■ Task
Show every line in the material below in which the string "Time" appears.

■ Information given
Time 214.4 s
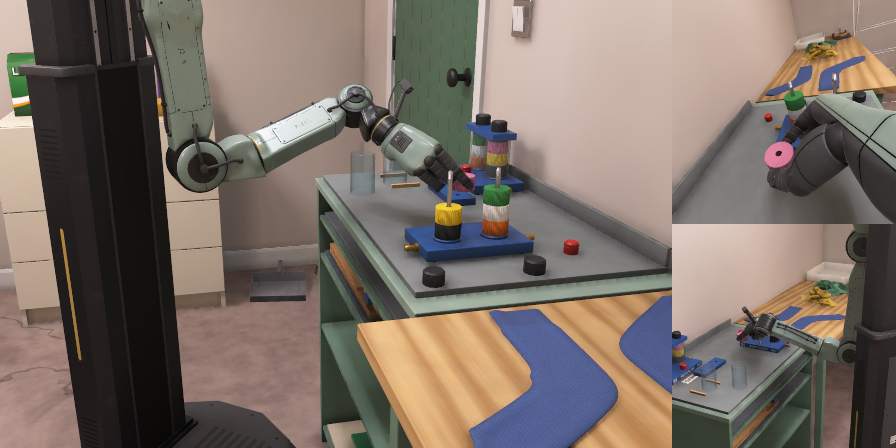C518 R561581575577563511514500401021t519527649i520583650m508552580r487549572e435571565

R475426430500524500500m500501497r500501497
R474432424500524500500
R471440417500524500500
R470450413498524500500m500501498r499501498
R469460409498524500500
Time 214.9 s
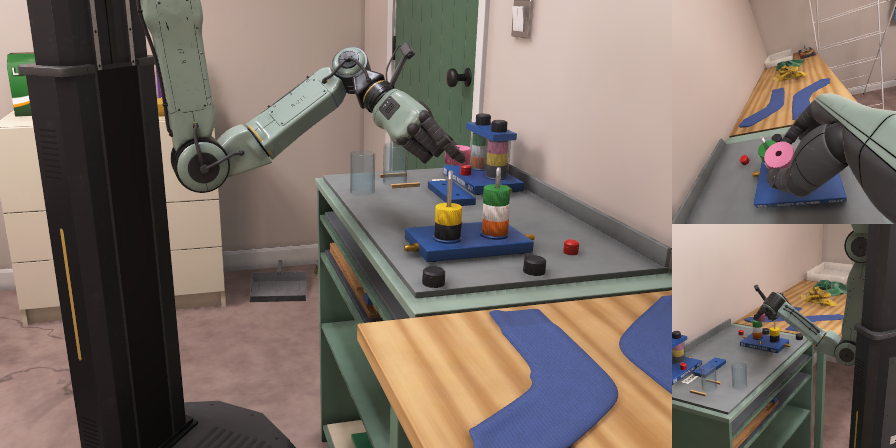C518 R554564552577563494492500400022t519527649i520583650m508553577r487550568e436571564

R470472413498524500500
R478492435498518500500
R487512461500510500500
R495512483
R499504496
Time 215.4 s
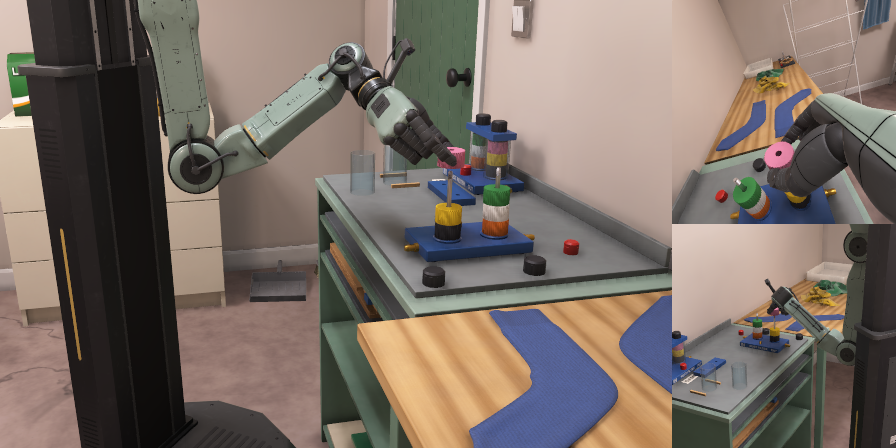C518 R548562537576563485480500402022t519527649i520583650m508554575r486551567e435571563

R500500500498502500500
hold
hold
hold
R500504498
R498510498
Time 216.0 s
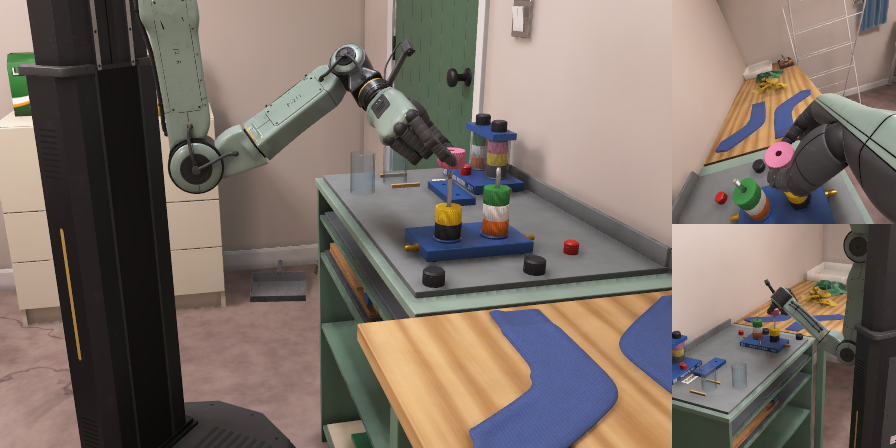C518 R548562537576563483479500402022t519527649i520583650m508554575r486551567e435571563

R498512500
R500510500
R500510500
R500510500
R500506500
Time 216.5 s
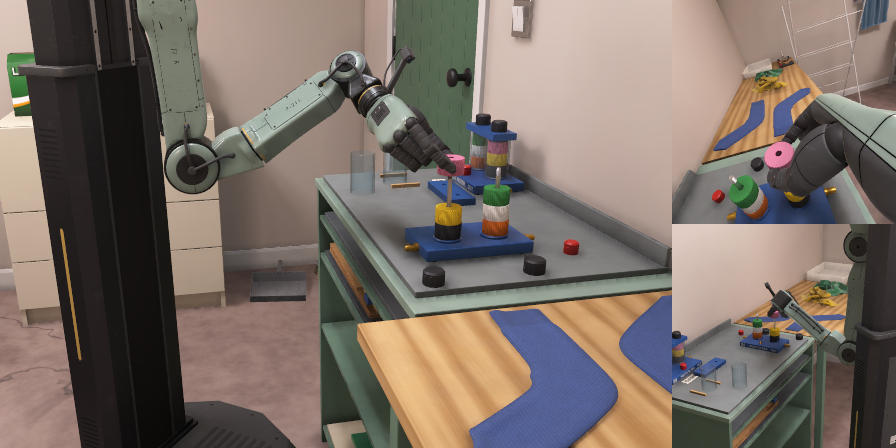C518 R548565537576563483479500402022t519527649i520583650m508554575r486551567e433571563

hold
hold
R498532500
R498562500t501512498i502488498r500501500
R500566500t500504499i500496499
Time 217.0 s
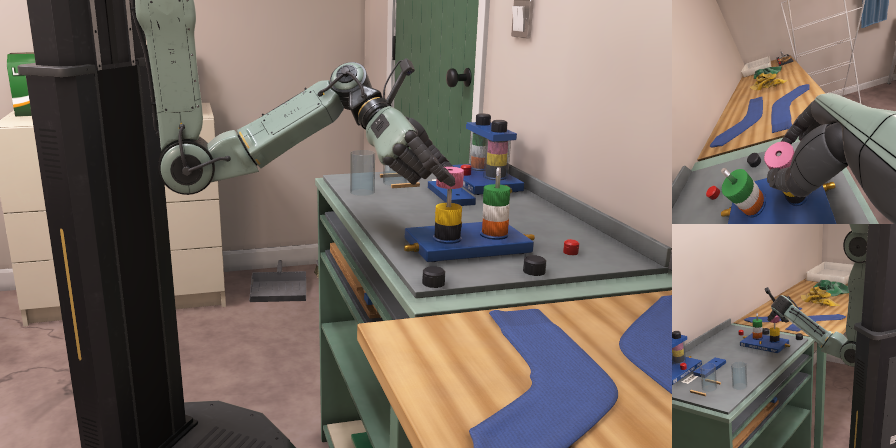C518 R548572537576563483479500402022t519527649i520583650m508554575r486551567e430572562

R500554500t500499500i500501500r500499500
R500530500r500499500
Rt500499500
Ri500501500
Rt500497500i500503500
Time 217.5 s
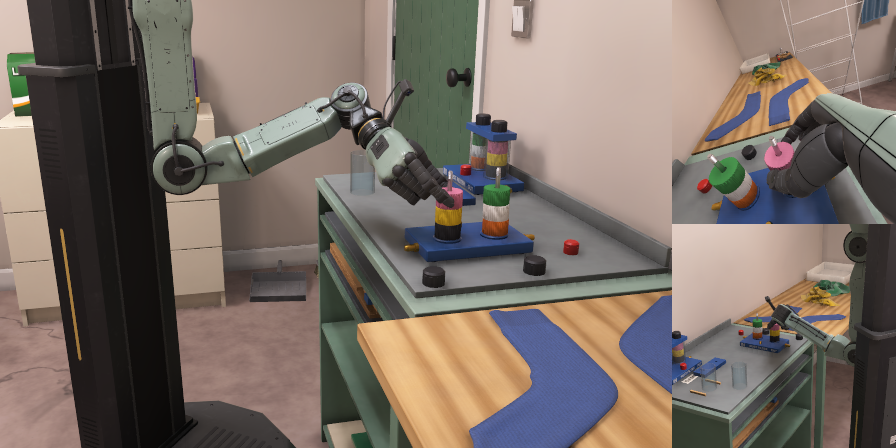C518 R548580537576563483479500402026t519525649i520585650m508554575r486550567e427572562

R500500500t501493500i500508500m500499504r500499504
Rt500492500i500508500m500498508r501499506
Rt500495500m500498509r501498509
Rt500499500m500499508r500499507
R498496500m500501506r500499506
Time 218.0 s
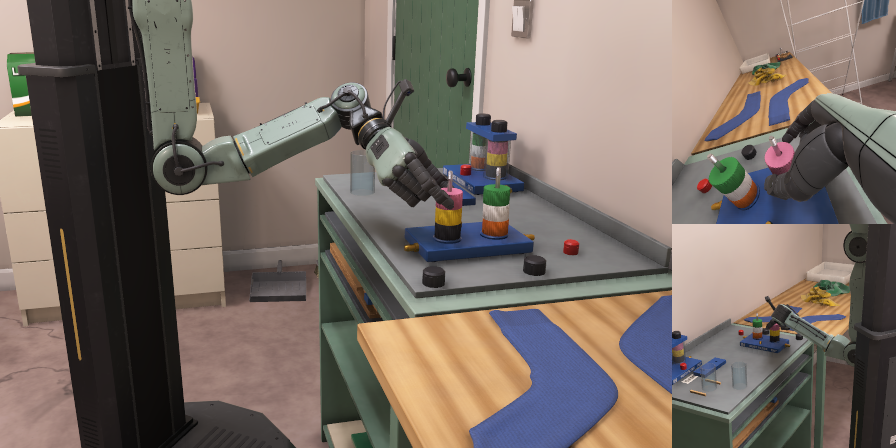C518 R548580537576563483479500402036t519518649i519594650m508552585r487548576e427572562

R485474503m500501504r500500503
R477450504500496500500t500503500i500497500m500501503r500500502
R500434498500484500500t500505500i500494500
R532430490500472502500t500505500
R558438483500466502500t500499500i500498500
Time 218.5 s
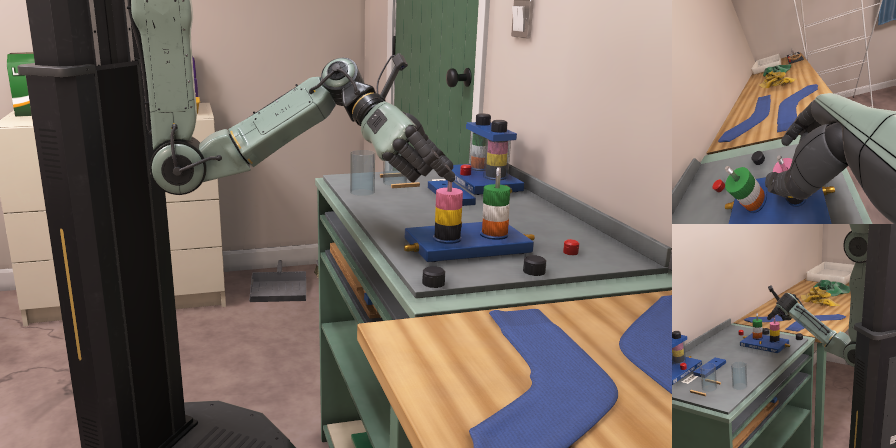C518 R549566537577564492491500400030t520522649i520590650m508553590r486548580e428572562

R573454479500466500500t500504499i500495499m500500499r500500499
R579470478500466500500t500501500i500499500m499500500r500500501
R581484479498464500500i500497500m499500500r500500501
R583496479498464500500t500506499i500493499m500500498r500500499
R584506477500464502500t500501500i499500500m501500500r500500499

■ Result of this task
Time 214.4 s
Time 214.9 s
Time 215.4 s
Time 216.0 s
Time 216.5 s
Time 217.0 s
Time 217.5 s
Time 218.0 s
Time 218.5 s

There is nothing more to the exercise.